Having little choice, I approached them gingerly, and introduced myself. As I shook Bill's hand, Coach Boyer pulls out a tape measure and records my dimensions, muttering 'hmmm, 6'4", nice wingspan, he just might work'. Bill asks, "can i see you run to the other end of the parking lot and back?" I oblige, and figuring the distance was roughly 400 yards, and my being a heavy smoker, and not having run much in the last fifteen years, I decided to take it slow. About twelve minutes later, I make it back to where Coach and Coach are standing, I lie down on the asphalt and try not to vomit. "You'll do fine," says Bill, "Welcome to the Patriots. Let's go to London."

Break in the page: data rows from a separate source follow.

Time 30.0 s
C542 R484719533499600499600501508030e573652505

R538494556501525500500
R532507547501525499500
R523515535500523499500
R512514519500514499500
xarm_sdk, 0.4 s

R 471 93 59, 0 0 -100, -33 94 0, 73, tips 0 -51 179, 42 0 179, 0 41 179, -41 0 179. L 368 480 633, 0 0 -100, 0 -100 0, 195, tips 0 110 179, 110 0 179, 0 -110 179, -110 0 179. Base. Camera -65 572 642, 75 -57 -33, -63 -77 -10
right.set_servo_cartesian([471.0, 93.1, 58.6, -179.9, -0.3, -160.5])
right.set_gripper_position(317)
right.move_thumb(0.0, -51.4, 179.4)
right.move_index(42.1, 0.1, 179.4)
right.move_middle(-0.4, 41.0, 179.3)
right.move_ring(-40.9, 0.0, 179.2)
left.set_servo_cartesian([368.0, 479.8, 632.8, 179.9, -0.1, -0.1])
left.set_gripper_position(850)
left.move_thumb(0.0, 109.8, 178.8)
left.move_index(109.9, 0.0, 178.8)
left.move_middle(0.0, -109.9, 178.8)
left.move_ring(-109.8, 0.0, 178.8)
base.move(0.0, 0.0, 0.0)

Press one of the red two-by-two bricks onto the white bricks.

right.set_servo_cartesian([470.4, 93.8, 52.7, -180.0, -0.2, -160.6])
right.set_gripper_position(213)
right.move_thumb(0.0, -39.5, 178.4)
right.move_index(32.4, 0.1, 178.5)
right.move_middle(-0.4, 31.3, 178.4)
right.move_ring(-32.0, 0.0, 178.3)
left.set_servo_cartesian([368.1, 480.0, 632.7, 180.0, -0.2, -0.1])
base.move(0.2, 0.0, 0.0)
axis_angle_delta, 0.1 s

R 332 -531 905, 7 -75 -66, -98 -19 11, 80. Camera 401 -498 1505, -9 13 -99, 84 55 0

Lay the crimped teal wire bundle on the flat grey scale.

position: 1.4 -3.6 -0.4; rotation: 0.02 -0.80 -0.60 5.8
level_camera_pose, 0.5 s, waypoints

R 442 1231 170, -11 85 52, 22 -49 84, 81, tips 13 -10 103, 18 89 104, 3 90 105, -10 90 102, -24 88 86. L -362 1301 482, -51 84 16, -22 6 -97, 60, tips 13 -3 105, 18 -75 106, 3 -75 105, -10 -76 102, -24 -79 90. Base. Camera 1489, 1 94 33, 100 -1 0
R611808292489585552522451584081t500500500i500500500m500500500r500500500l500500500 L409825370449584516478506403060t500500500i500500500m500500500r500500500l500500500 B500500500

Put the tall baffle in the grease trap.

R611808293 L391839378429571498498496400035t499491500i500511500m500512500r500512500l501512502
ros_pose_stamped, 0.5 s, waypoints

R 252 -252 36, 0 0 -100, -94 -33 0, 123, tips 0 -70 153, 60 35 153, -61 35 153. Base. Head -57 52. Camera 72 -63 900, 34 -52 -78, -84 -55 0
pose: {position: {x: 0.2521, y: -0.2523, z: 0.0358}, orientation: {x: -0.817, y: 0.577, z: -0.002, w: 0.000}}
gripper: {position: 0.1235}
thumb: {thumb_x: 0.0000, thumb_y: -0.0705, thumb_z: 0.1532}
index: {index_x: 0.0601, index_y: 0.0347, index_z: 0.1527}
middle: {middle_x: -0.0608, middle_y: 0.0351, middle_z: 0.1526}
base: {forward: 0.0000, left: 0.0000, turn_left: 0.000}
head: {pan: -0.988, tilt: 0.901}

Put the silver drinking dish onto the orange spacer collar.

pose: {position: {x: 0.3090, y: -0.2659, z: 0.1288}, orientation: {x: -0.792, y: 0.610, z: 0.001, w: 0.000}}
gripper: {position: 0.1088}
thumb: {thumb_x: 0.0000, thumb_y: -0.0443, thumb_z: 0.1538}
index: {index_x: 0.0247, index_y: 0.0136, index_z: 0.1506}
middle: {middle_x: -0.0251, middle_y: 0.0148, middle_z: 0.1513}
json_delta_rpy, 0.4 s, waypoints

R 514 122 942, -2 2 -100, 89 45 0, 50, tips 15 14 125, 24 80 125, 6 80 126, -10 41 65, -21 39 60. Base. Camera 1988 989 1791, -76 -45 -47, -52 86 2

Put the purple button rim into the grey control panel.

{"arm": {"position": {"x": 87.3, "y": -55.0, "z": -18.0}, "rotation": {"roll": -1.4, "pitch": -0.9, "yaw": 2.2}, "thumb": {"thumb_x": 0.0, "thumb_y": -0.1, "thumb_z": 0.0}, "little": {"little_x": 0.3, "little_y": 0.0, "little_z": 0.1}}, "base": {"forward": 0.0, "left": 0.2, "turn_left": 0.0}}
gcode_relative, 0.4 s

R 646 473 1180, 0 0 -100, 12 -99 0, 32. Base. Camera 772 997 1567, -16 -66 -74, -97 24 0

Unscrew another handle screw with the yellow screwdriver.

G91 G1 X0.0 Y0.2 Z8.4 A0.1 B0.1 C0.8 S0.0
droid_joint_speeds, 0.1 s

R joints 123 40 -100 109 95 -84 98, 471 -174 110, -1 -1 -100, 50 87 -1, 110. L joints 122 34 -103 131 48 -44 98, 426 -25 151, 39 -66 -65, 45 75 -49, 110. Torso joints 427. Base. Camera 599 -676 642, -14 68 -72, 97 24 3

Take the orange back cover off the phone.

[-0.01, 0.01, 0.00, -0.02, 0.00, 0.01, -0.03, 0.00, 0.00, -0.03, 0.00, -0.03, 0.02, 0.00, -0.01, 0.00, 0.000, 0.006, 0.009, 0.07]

Needless to say, I was pretty excited. I got to meet everyone! Brady, Welker, Gronk, Vince, it was the best! While I was on the plane I was speaking with some of the guys, and I found out that in order to make room for me on the active roster, they had to place Ras-I Dowling on IR with a phantom injury. I felt a little bad about that, but i figured hey, we're headed for the UK, I'll just keep calm, and carry on, right?
When the plane landed at Heathrow, we loaded up into those awesome tall buses and headed to our hotel, where the team had rented out two of the large ballrooms to do walkthroughs. I hadn't even gotten a uniform yet, or a playbook, or anything, but what I did get was a note on my door from Coach Boyer which read 'report to ballroom C13 for practice at 12:30.' It was already 12:35!! So I raced down toward the elevator, and hit the button repeatedly, hoping it would make the car come down 26 floors a little faster. That was when, out of the corner, I noticed two surly looking gentlemen who looked out of place. I could tell that it was not a recent development, that these two guys who were up to no good, started making trouble in the neighborhood. I got in one little fight and my mom got scared, and said "You're moving with your Auntie and Uncle in Bel Air!"
I whistled for a cab, and when it came near, the license plate said "fresh" and had dice in the mirror. If anything I could say this cab was rare, but i thought 'nah, forget it, yo homes to Bel-Air!' I pulled up to a house about seven or eight, and i yelled to the cabby 'yo homes smell you later!' I Looked at my kingdom I was finally there, to sit on my throne as the prince of Bel-Air.